Loading…
RSEConUK 2019 has ended
The Fourth Conference of Research Software Engineering was held at the University of Birmingham.

Content from all sessions is licensed under a Creative Commons Attribution 2.0 UK: England & Wales License.
Back To Schedule
Tuesday, September 17 • 13:30 - 14:10
#2C1 - Policy and Culture - Software development best practices - Why aren’t we implementing them?

Log in to save this to your schedule, view media, leave feedback and see who's attending!

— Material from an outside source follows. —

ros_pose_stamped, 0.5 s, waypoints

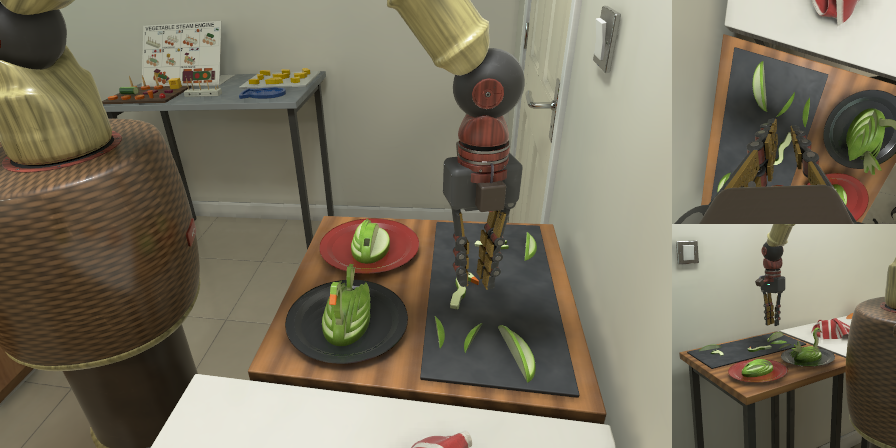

Software developer guidelines have been around for a while now. Many groups and communities have created custom guidelines and teaching has increased throughout all disciplines, with dedicated projects leading the mission to encourage uptake. Nevertheless, adoption is slow.
In most cases, research projects produce prototypes or demonstrators. In the quest to create and innovate new tools and solutions, software quality is often overlooked. This causes a cemetery of research software produced through grants that never reached a state of technological stability and quality that enables reuse and reproducibility.
At the same time, awareness of existing best practices and quality criteria is rising throughout the community, with limited uptake for many practices. This discrepancy is being felt by the panellists in various positions.
The aim of the panel if to identify reasons for this and sketch possible scenarios to change this status quo. It is becoming more and more clear that only by recognising and crediting software as a dedicated research product as well as defining and enforcing requirements any change is possible. These aspects need to be implemented from the individual level up to enforcement by policy makers and funders.
The panel consists of
  • Anna Krystalli, University of Sheffield
  • Lucy Whalley, Imperial College London
  • Tobias Schlauch, German Aerospace Center (DLR)
  • Radovan Bast, University of Tromsø
  • Stephan Druskat, German Aerospace Center (DLR) (Scribe)
  • Carsten Thiel, CESSDA ERIC (Chair)
Example questions
  1. There is is no lack of best practice guides – but we seem to struggle implementing them. Why?
    • Is it due to personal interest or competence?
    • Is it more systemic and we miss support & incentives?
  2. Are there differences in adoption between disciplines?
  3. What effects do team culture and organisational structure have on day-to-day work?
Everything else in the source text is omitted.